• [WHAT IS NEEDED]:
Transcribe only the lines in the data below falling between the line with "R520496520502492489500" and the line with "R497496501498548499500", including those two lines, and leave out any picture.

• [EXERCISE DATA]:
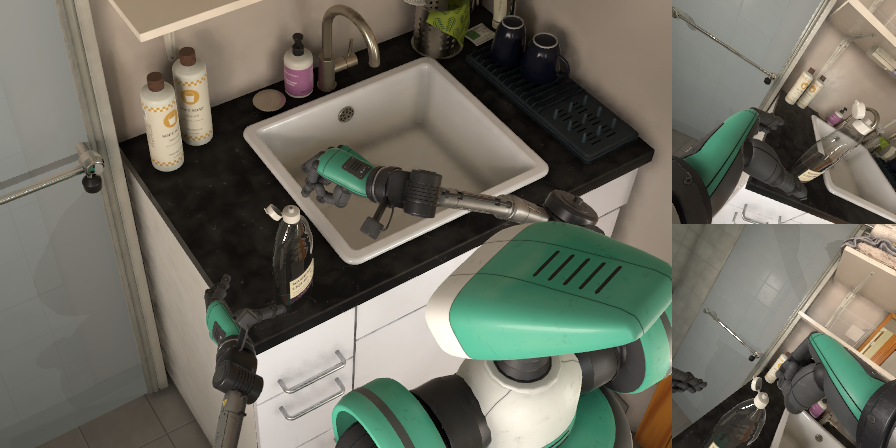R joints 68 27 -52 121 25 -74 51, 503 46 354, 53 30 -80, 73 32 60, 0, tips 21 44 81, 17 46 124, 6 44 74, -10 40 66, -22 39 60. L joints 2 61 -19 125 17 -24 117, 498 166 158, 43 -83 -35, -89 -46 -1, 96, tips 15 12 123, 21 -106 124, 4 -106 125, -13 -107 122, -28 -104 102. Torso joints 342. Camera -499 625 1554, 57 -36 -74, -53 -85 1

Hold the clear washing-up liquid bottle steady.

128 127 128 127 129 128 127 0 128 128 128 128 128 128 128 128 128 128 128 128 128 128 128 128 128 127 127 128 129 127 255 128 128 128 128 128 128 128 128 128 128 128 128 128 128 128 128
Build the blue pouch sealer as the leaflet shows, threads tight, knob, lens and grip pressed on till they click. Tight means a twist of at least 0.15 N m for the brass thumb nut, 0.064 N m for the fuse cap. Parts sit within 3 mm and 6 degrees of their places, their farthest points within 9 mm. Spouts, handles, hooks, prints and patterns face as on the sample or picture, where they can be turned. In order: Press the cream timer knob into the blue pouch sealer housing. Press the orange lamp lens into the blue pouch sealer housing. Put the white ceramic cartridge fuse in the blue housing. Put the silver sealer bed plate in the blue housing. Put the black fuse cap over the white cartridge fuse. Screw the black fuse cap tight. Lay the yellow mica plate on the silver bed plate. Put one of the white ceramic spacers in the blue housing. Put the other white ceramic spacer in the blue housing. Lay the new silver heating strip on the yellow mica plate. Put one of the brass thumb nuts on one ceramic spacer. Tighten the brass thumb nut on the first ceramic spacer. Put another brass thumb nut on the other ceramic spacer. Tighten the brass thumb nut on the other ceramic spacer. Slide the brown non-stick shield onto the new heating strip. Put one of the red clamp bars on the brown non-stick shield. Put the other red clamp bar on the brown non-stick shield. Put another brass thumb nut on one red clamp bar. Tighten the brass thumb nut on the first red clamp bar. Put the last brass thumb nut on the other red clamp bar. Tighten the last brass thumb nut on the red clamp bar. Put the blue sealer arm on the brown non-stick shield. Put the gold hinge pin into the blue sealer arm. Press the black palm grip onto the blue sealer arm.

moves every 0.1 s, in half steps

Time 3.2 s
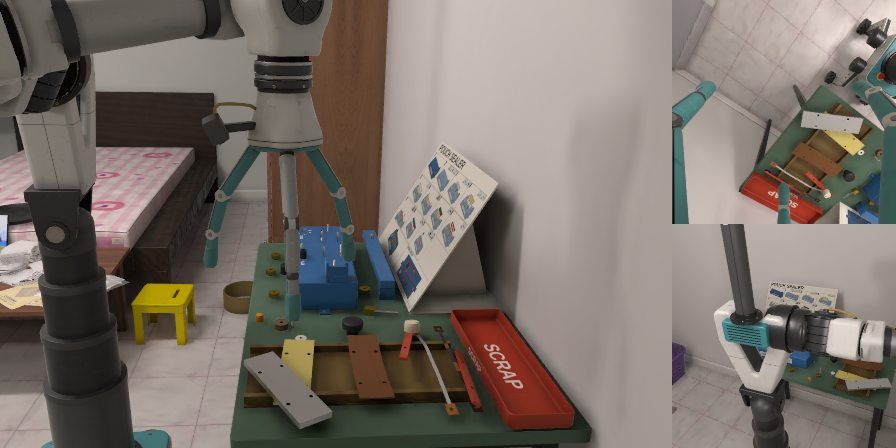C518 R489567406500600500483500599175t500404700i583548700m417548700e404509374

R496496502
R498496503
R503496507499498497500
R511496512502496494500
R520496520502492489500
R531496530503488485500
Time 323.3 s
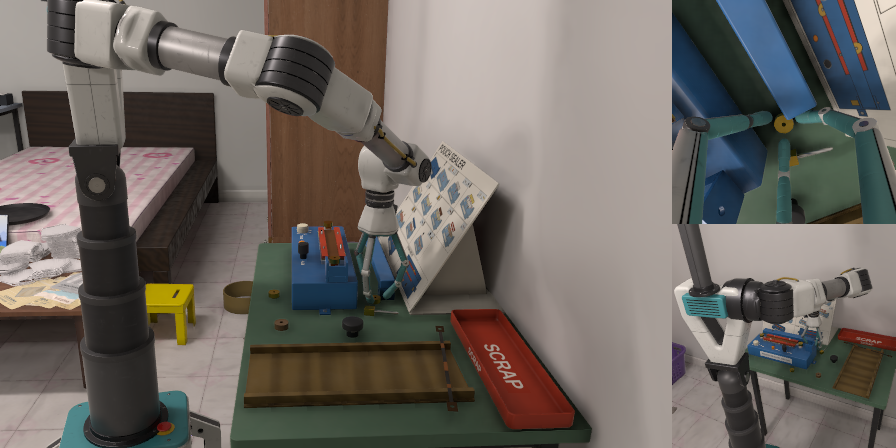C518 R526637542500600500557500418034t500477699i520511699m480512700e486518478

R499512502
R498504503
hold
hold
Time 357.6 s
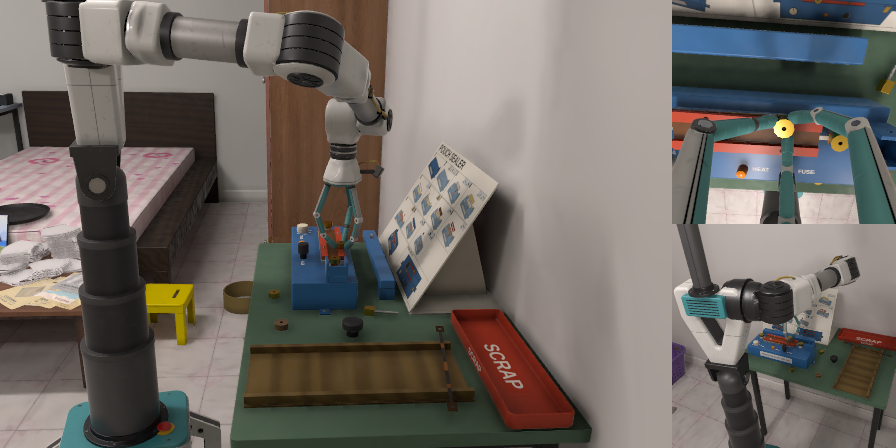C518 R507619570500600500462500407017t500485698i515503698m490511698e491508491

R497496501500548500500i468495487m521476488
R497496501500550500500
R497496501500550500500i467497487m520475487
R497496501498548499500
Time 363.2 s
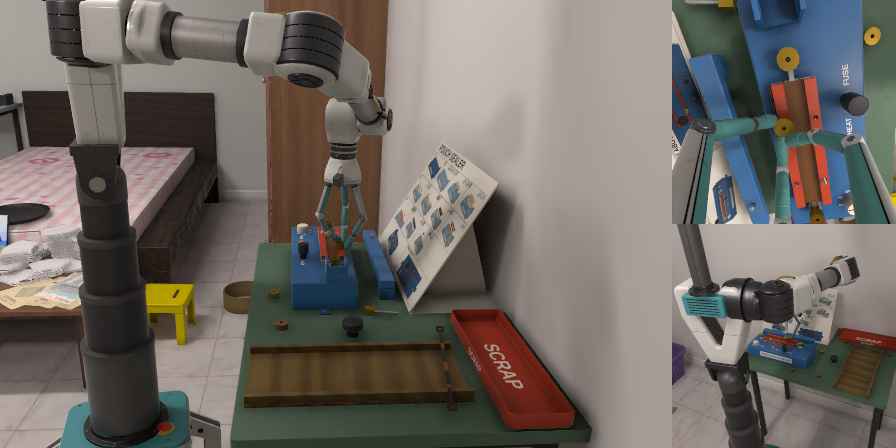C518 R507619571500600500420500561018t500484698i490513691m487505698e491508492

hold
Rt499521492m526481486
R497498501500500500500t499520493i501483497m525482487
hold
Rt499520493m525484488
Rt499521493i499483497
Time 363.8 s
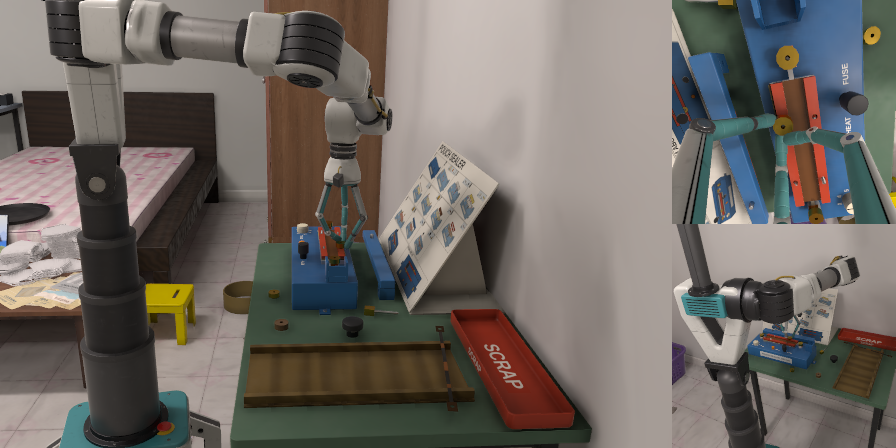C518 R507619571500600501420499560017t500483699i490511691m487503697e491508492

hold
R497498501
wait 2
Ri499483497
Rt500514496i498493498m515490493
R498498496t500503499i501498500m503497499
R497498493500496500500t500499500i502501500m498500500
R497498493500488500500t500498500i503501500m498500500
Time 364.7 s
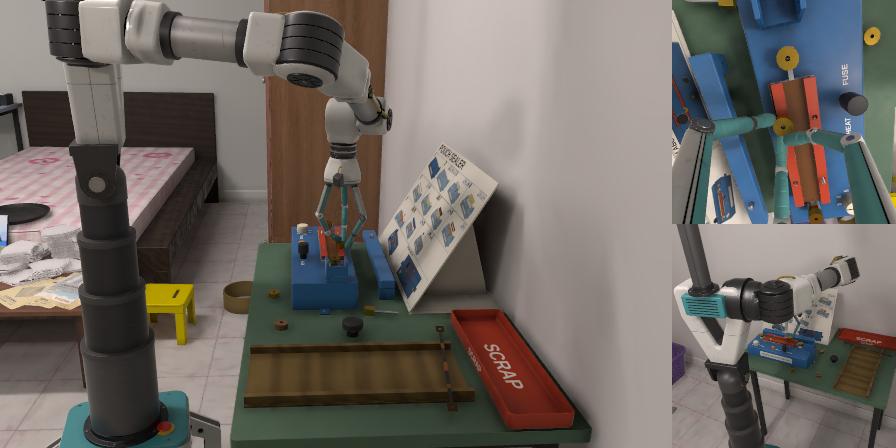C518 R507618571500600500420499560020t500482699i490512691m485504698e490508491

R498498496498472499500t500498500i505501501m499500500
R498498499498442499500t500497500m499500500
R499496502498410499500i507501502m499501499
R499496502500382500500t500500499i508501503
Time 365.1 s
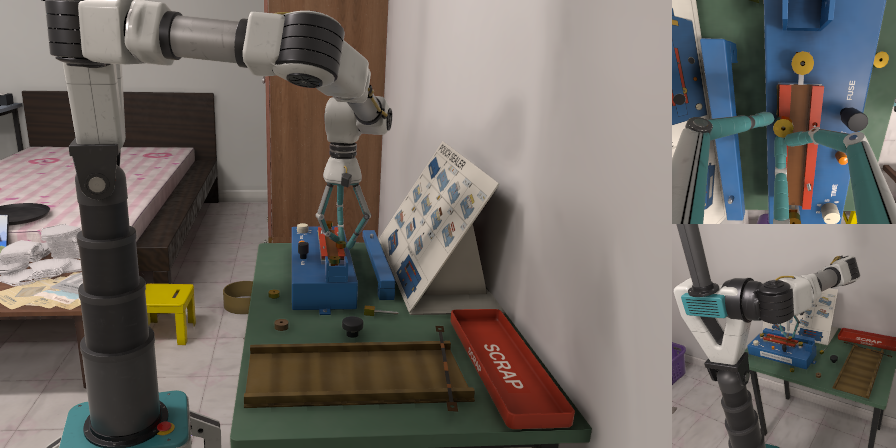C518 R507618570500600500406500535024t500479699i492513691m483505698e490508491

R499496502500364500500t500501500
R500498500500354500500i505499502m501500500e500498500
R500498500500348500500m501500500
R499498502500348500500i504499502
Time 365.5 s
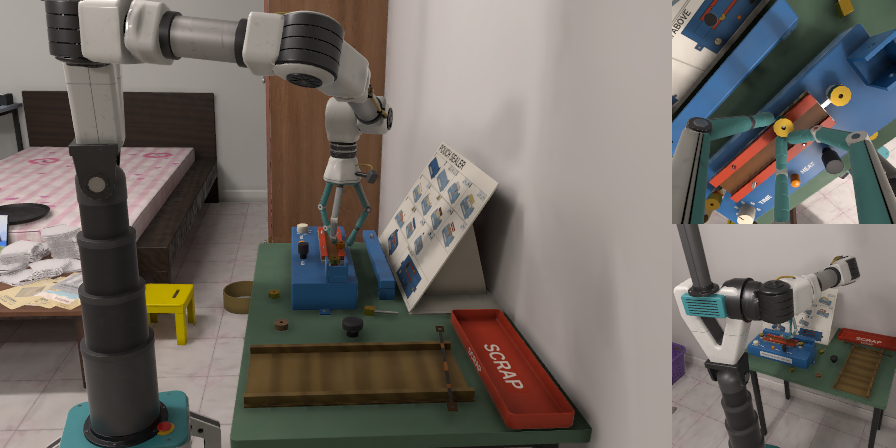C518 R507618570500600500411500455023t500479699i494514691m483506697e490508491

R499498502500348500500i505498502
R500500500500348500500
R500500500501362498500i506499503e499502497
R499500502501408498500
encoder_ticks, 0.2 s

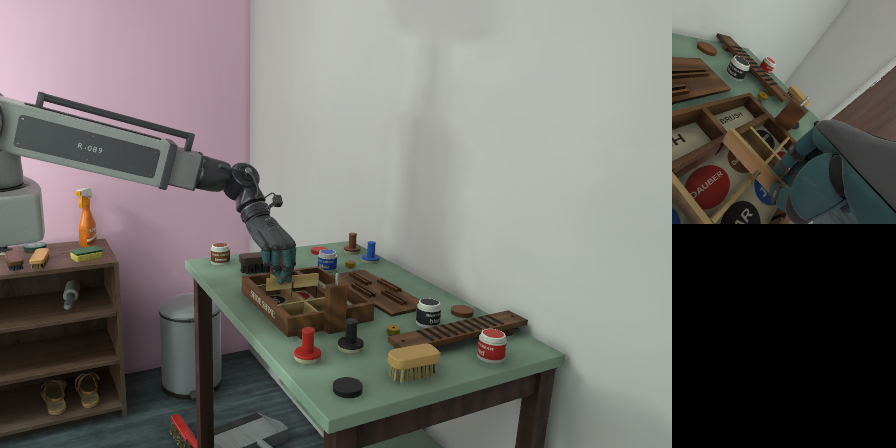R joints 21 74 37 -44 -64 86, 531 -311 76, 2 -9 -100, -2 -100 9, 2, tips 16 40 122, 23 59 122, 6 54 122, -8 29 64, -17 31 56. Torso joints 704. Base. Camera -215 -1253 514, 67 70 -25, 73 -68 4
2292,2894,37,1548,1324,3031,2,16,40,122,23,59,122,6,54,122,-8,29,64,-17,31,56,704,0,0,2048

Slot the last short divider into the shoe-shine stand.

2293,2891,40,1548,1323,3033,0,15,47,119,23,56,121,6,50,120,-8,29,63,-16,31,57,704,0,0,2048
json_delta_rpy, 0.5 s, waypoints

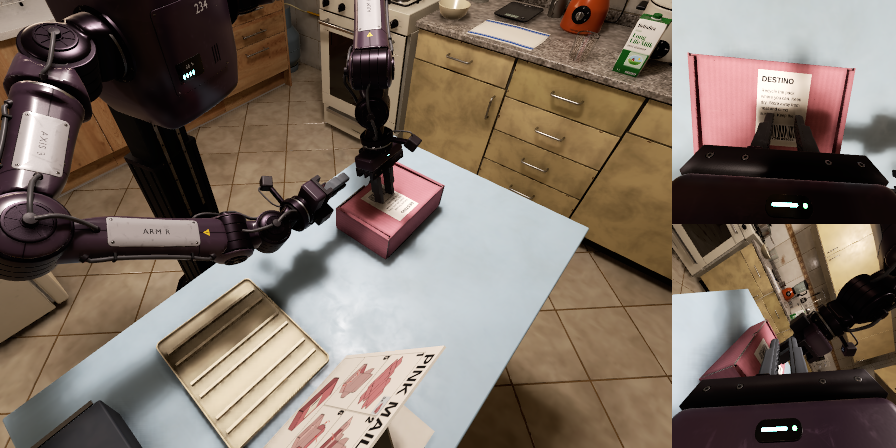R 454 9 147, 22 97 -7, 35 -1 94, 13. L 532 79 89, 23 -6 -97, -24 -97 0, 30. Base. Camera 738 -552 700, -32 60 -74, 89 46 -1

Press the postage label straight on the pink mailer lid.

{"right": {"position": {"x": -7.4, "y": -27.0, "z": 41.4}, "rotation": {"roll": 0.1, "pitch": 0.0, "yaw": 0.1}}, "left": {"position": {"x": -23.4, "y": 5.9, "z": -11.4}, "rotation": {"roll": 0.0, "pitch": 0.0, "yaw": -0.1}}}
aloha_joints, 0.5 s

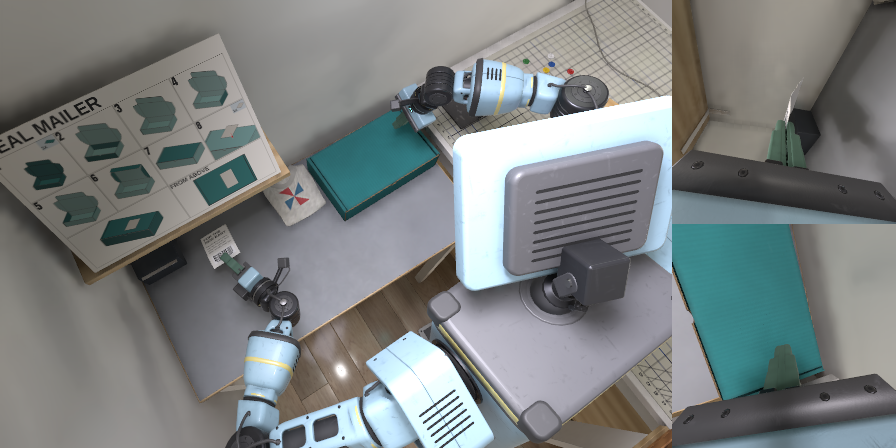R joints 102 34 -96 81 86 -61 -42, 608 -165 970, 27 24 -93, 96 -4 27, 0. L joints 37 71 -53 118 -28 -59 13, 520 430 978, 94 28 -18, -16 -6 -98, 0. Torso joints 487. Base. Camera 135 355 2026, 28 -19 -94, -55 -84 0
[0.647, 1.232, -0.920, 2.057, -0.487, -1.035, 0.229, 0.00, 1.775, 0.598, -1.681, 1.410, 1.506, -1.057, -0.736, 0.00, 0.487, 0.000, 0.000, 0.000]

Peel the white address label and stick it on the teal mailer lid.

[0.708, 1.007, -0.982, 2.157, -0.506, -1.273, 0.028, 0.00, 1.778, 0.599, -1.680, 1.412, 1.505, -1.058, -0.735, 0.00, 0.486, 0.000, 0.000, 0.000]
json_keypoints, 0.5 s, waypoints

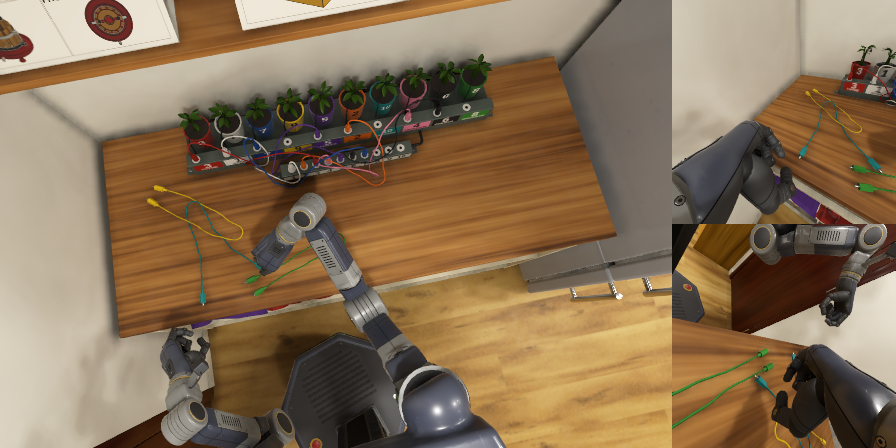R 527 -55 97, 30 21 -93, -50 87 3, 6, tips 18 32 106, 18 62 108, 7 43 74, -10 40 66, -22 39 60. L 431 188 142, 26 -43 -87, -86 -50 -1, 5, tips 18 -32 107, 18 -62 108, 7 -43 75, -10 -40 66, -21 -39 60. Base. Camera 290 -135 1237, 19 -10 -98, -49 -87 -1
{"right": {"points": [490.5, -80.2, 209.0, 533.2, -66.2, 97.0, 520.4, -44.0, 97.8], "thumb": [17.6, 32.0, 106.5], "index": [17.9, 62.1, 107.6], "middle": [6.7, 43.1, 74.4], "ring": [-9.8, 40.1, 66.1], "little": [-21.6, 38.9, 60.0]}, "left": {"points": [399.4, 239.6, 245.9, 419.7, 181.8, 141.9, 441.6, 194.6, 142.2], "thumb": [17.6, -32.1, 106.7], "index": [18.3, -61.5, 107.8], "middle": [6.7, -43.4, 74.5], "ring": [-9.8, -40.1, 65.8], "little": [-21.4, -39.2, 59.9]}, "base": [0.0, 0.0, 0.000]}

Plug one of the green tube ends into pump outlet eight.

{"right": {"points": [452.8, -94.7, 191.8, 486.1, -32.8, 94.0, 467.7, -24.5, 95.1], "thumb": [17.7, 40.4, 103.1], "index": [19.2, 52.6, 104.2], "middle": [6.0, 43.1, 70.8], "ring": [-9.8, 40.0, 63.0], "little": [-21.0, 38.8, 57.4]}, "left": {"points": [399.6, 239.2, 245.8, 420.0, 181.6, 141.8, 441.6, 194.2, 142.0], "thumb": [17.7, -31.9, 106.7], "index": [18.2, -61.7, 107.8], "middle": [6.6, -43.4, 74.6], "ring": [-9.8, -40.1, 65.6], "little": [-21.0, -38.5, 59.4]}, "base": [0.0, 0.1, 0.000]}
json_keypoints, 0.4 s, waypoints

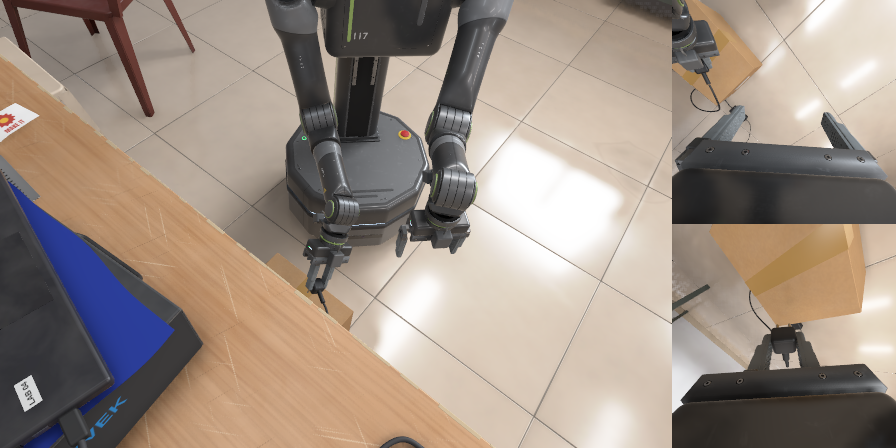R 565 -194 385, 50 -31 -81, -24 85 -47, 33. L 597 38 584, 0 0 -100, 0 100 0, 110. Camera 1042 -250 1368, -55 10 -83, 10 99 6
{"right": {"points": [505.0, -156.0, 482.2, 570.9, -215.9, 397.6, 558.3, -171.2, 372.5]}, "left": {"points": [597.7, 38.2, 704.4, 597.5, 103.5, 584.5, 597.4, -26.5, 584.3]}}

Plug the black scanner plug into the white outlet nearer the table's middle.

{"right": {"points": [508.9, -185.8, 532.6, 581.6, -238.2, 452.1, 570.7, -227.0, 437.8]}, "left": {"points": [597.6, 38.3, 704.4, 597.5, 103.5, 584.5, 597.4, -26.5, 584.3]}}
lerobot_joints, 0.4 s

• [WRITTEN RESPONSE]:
R520496520502492489500
R531496530503488485500
Time 323.3 s
C518 R526637542500600500557500418034t500477699i520511699m480512700e486518478

R499512502
R498504503
hold
hold
Time 357.6 s
C518 R507619570500600500462500407017t500485698i515503698m490511698e491508491

R497496501500548500500i468495487m521476488
R497496501500550500500
R497496501500550500500i467497487m520475487
R497496501498548499500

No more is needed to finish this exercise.